DJ Jim Q's Playlist: PAIN
As I write this post, it’s a cold, dark and dreary fall day here in the suburbs of Washington DC. The bleakness is only reinforced by this month’s playlist, replete with songs of longing, heartache and suffering. The final theme of the year is Pain. Somber and heavy, the theme was selected by our Ukrainian friends from the Lviv chapter. Music is a receptive outlet for trauma, suffering and grief. Countless songs about heartache, unrequited love, and painful estrangement have been written over the decades. So many, that I could have easily filled the whole playlist with songs about broken hearts. The interesting question is why is our pain such a potent creative conduit? I suppose the optimal response to damage is creation, maybe that’s why suffering inspires such compelling music. Pain is a signal for attention from a deeper trauma. Whether physical or psychological, pain intensifies our senses and can have a concentrating, even heightening, effect on us. Creative endeavors such as music seem to help some artists work through psychological suffering. Channeling hurt and pain into creative expression is cathartic and even therapeutic. However, it must be said that treating the pain is not the same as addressing the underlying damage.

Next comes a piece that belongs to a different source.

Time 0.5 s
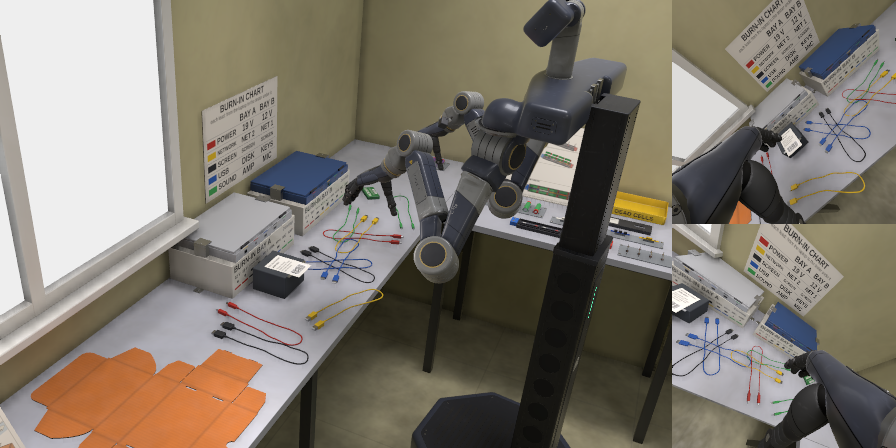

In pulling together the Pain playlist, I can see that some of my favorite songs tend to lean towards the melancholic. I opened the playlist with Dinosaur Jr. “Feel the Pain”. This is such a great song, everything seems on the verge, down to the uneven meter, the shaky vocals and untamed guitar riffs. I always found the leading lyric so disarmingly simple and poignant, “I feel the pain of everyone, then I feel nothing”. I can relate. As an empathetic cynic, it’s often hard to find a healthy balance. The Yeah Yeah Yeah’s anti-love ballad “Modern Romance” is one of my all time favorite songs. Drenched in sadness and resignation, the dirge plods sluggishly forward with Karen O’s delicate voice floating just above, her vocals are so soft and present they sound like they’re being sung right into your ear. As touching as it is haunting, this one always gets me. One of the more emotive songs recorded in the past 20 years is Johnny Cash’s version of the Nine Inch Nails song “Hurt”. The song, already heart-wrenching in its original form, is exponentially more moving sung through the weathered voice of the 71-year-old legend near the end of his life. Trent Razor (of NIN), initially skeptical of the idea of the cover, after hearing the song and seeing the accompanying video confessed, “…that song isn’t mine any more”. Speaking of Trent and NIN, I ended the playlist with “Something I Can Never Have”. This seems like the most vulnerable song on that first NIN record, it’s slow repetitive minimal composition and steadily intensifying vocal performance make it feel very raw and unfiltered. It has always been one of my favorite Reznor compositions. He revisited the composition on his 2002 record Still. That version is even darker and minimal, arguably more emotive.
Watch out that you don’t hurt yourself, this month’s theme is Pain. Commiserate with these songs of suffering and aching. The Screaming Females recount the horrors of hospitalization with “Broken Neck”, P.J. Harvey turns up the intensity in her song of aching attachment in “Rid of Me”, and Ms. Lauryn Hill sings a song of painful longing and loss “When it Hurts So Bad”. Listen as long as you can tolerate, as they say no pain no gain or something like that.